Reality isn't so romantic. I dreamed about doing this for so long, especially Route 66, I hadn't realized how dismal parts of it truly are. Most of the time I drive through long stretches of flat farmland until I reach the next town. And when I say town I really mean a few buildings and closed up shops along with the one or two places doing their best to survive off the Routes lasting stigma. Other places don't even try to be part of it with only a couple houses remaining amongst the boarded up shops, motels and gas stations. I am at odds with being happy to find weathered old signs and coming upon the restored places. My creative side always likes finding the neglected but my nostalgia wants to see more restored places.

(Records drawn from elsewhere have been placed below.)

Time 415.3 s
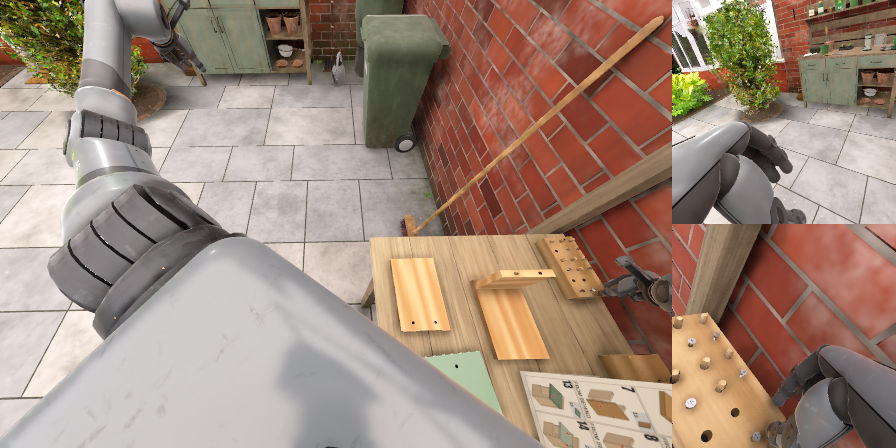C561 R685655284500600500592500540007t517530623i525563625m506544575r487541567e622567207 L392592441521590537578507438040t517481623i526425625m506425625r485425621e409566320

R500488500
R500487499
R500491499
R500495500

I think my notions of the road trip remain romantic only in my head.
|Kansas town restored because of Disney's movie Cars|
|Sign from motel turned apartment. Like so many along the route.|
I remember people asking me why I want to do this and my response was always I want to know what it feels like to be free and see 'what I'm made of'. Reflecting on that, and being a month into my journey I don't think I know exactly what that means. It's true I am free of work and schedules but I still worry every day about my van breaking down and my money diminishing. I have chores and sometimes I think it's harder than when I was pampered with power and hot water at my fingertips. My ultimate goal is still elusive. Is it so I can say I did this? Is it so I don't regret not doing it when I'm old? Is it to return to Nova Scotia with a new body of work to have another exhibition? Is it to be free and see what the world has to offer? I answered yes to all of these questions before I left but the same questions linger...and more. I wonder if I am capable of going all the way across the US and back without succumbing to loneliness or fear of being stranded in the middle of nowhere. Luckily fear and doubt never last long with me and never stops me from doing what I started out to do. I know in the end if I was to quit now it would send me spiraling into a state of regret depression.

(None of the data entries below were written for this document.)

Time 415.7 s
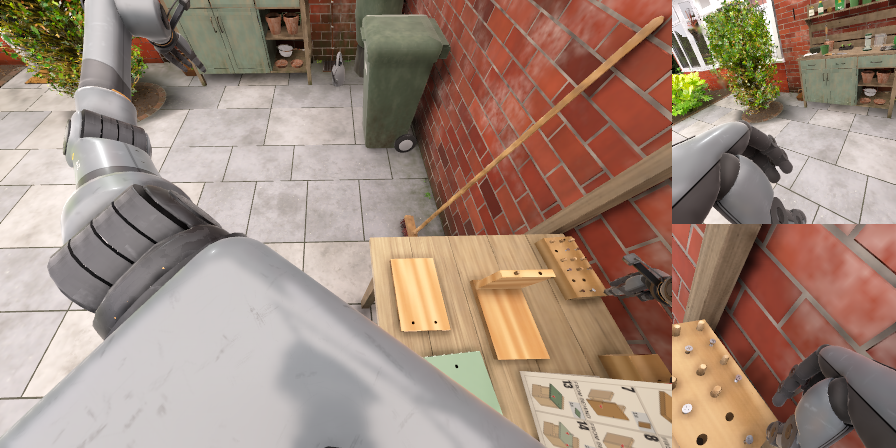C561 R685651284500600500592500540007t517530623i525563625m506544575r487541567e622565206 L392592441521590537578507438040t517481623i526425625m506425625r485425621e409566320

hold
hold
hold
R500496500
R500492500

I share this now because I want to be completely frank about the ups and downs I experience. So many moments have been amazing and things do seem like they are falling into place but after spending two days driving without really meeting anyone I've become a bit tired and lonely. I decided to check into a motel, get beer and watch tv. I haven't zoned out in front of the tube in a month and it seems like a luxury now. The motel is gross but it was cheap and the woman at the desk was nice. I tried to barter with a few other old motels but there was no takers. I asked to pay a fraction of the cost of a room to just park in the motels lot for the night but was turned down. So many of these old motels have lost their luster and have become seedy places for people to live. I slept poorly thinking about my van and all of its contents. The one saving grace for this stop over, well maybe two, is the mind-numbing television and the guy I met at the car dealership next door. We only spoke for a moment when I went out to get beer and he immediately offered his help with anything I need. I invited him over for a drink but he worked late and had to decline. In the morning he showed up at my door with coffee before he had to return to work. And the kindness of strangers continues.

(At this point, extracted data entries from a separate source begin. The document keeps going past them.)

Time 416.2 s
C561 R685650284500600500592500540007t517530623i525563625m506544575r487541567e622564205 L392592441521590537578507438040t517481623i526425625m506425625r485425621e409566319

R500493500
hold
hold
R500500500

There are still many things that make me happy. Simple things like having just enough butane left to make coffee or seeing my first stick bug or armadillo. I don't want to leave this post on a bad note but thought it was important to tell the WHOLE story and not just the wonderful parts. Now, as I sit in McDonald's parking lot I am torn between moving on or staying to hang with my new acquaintance. It's always the decision to keep moving or to take an extra day. I am in the town of Will Rogers birthplace and maybe I should take time to visit the museum etc. I guess my next post will tell what I've decided.
Lastly, I want to thank people for taking this journey with me. I know even at the down times I'm not alone. I appreciate the encouragement more than you know and will adjust my attitude back to the free spirited, fun-loving, adventurous person I know I am.